Data Science Student Team (DSST)
- Brandon Trahms
- Derek Borders
Summary
Project Goals
- Identifying common organizations that the subs partner with.
- Use text mining tactics to pull out key words from the text description to identify which are the common organizations that the subcontractors partner with (financial aid, EOP etc) without having to do a manual review of all entries.
- Explore trends over time with regard to who campuses partner with during different parts of the academic year
- Create a model to predict partner level
Timeline
Details regarding deliverables to be added by DSST
Expert CFO staff member fills in level of partnership for 10-20 records to serve as a time estimate for data labeling by 2/11/2022.

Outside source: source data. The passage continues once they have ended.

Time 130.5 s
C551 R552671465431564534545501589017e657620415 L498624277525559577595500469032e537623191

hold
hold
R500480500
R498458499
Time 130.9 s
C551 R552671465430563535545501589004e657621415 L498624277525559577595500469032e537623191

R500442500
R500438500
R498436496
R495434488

- We will use that time estimate to decide if a smaller subset is necessary to reduce the burden of the CFO staff member, while allowing DS team to start working on the code for the prediction model.
- The remainder of the records should be rated by 2/25/2022
10-15 minute project check ins during class time approximately every two weeks starting 3/10/2022. The DS team will provide update the client on their progress with opportunity to ask questions from both parties.

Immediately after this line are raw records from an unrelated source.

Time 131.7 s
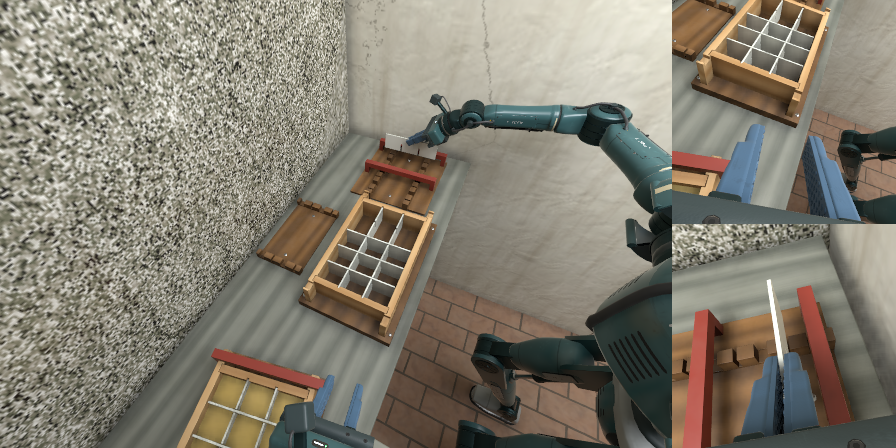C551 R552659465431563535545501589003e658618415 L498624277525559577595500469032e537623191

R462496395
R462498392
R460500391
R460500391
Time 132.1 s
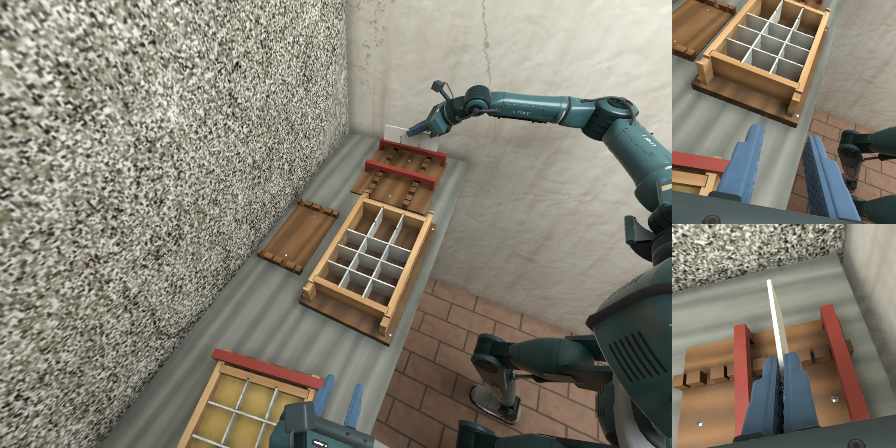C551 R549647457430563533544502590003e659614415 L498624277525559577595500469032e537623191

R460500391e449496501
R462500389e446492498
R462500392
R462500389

The CFO team will review a scientific poster created by the DS team for presentation at the College of Natural Sciences Poster Session, date somewhere in late April or Early May.
The DS team will give a final stakeholder presentation to CFO team members/leadership during the week of May 15th, 2022 (Finals week).
Project Updates
Weekly updates done by DSST via PR
03/02/2022
Milestones
- Open dialogue with client.
- Obtain initial few labeled rows.
03/09/2022
Milestones
- Read up on literature
- Reviewed past project work
- Completed Data Security Training
- Followed up with client
03/23/2022
Milestones
- Followed up to get proper keyword list
- Refactored prior work and data to work and knit without box access.
- Reviewed sentiment analysis techniques.
03/30/2022
Milestones
- First pass at classification using basic filtration.
- Created first list of entries for clarification by client.
04/06/2022
Milestones
- First zoom share out.
- Sent out first list of entries for clarification by client.
- Client returned first review list.
- Start working on index column and versioning to track verified and predicted labels and list evolution over time.
- Laid groundwork for sentiment analysis (created function for predicting class given proper arguments).
04/13/2022
Milestones
- More refactoring to clean up project code.
- More groundwork for sentiment analysis.
- Start working on abstract for poster.
- Created two potential training sets using keyword filters.
- Exclusive version with no overlap
- Inclusive version with overlap
- Discuss some poster ideas and appropriate visualizations.
Ongoing
Current Goals
(This week)
- First + second pass sentiment analysis.
- Create new clarification list. Target most ambiguous entries after sentiment analysis.
- Refine abstract for poster & get approved.
Next Steps
(Longer Term)
- Create model to classify individual meeting instances using keywords and sentiment analysis techniques.
- Use model to label all activity rows in dataset.
- Find least certain generated labels.
- Get sponsor clarification for most ambiguous rows.
- Input results, update model, repeat 2-3 times until model seems adequate.
- Predict (infer?) level of partnerships over time (subcontractor + partner by quarter).
- Track overall performance of subcontractors and partners.